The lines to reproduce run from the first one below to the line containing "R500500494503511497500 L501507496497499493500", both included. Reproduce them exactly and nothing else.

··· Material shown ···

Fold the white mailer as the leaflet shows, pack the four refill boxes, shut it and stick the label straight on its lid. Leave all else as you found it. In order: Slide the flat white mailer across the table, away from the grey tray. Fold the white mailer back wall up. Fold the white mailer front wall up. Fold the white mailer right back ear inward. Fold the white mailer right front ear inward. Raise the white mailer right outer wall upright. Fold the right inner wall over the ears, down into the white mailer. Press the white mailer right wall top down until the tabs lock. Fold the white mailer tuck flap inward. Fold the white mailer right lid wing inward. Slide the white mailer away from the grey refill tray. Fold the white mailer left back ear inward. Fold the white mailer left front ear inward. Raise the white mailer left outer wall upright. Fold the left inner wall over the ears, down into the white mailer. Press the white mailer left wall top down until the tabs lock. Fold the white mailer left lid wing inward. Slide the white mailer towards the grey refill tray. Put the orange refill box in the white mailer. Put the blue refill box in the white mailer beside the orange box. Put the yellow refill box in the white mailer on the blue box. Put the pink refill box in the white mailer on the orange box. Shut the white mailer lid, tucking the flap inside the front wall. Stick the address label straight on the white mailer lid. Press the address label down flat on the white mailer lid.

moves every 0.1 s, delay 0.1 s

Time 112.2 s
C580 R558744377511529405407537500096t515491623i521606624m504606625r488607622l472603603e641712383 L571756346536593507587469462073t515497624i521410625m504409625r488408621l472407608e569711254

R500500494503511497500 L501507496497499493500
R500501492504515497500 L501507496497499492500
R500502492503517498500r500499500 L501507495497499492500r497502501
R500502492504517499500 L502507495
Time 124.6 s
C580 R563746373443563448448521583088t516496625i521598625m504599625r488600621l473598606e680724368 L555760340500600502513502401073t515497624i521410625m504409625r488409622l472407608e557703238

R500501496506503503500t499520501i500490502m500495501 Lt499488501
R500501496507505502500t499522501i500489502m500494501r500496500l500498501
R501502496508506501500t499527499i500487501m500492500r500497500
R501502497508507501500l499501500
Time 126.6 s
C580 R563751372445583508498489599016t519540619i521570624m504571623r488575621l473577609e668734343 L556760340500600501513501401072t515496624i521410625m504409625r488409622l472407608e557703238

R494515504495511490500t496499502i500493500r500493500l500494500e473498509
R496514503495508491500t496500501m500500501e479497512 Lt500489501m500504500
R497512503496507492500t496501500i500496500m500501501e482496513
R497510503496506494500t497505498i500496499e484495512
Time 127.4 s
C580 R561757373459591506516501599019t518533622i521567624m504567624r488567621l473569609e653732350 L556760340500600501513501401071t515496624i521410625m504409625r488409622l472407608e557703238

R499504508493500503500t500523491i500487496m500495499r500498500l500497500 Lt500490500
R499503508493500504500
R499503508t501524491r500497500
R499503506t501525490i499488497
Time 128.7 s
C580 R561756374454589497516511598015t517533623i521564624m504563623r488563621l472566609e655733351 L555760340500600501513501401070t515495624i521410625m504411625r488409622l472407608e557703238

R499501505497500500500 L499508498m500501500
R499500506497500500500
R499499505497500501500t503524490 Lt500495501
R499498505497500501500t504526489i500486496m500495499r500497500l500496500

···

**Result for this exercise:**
Fold the white mailer as the leaflet shows, pack the four refill boxes, shut it and stick the label straight on its lid. Leave all else as you found it. In order: Slide the flat white mailer across the table, away from the grey tray. Fold the white mailer back wall up. Fold the white mailer front wall up. Fold the white mailer right back ear inward. Fold the white mailer right front ear inward. Raise the white mailer right outer wall upright. Fold the right inner wall over the ears, down into the white mailer. Press the white mailer right wall top down until the tabs lock. Fold the white mailer tuck flap inward. Fold the white mailer right lid wing inward. Slide the white mailer away from the grey refill tray. Fold the white mailer left back ear inward. Fold the white mailer left front ear inward. Raise the white mailer left outer wall upright. Fold the left inner wall over the ears, down into the white mailer. Press the white mailer left wall top down until the tabs lock. Fold the white mailer left lid wing inward. Slide the white mailer towards the grey refill tray. Put the orange refill box in the white mailer. Put the blue refill box in the white mailer beside the orange box. Put the yellow refill box in the white mailer on the blue box. Put the pink refill box in the white mailer on the orange box. Shut the white mailer lid, tucking the flap inside the front wall. Stick the address label straight on the white mailer lid. Press the address label down flat on the white mailer lid.

moves every 0.1 s, delay 0.1 s

Time 112.2 s
C580 R558744377511529405407537500096t515491623i521606624m504606625r488607622l472603603e641712383 L571756346536593507587469462073t515497624i521410625m504409625r488408621l472407608e569711254

R500500494503511497500 L501507496497499493500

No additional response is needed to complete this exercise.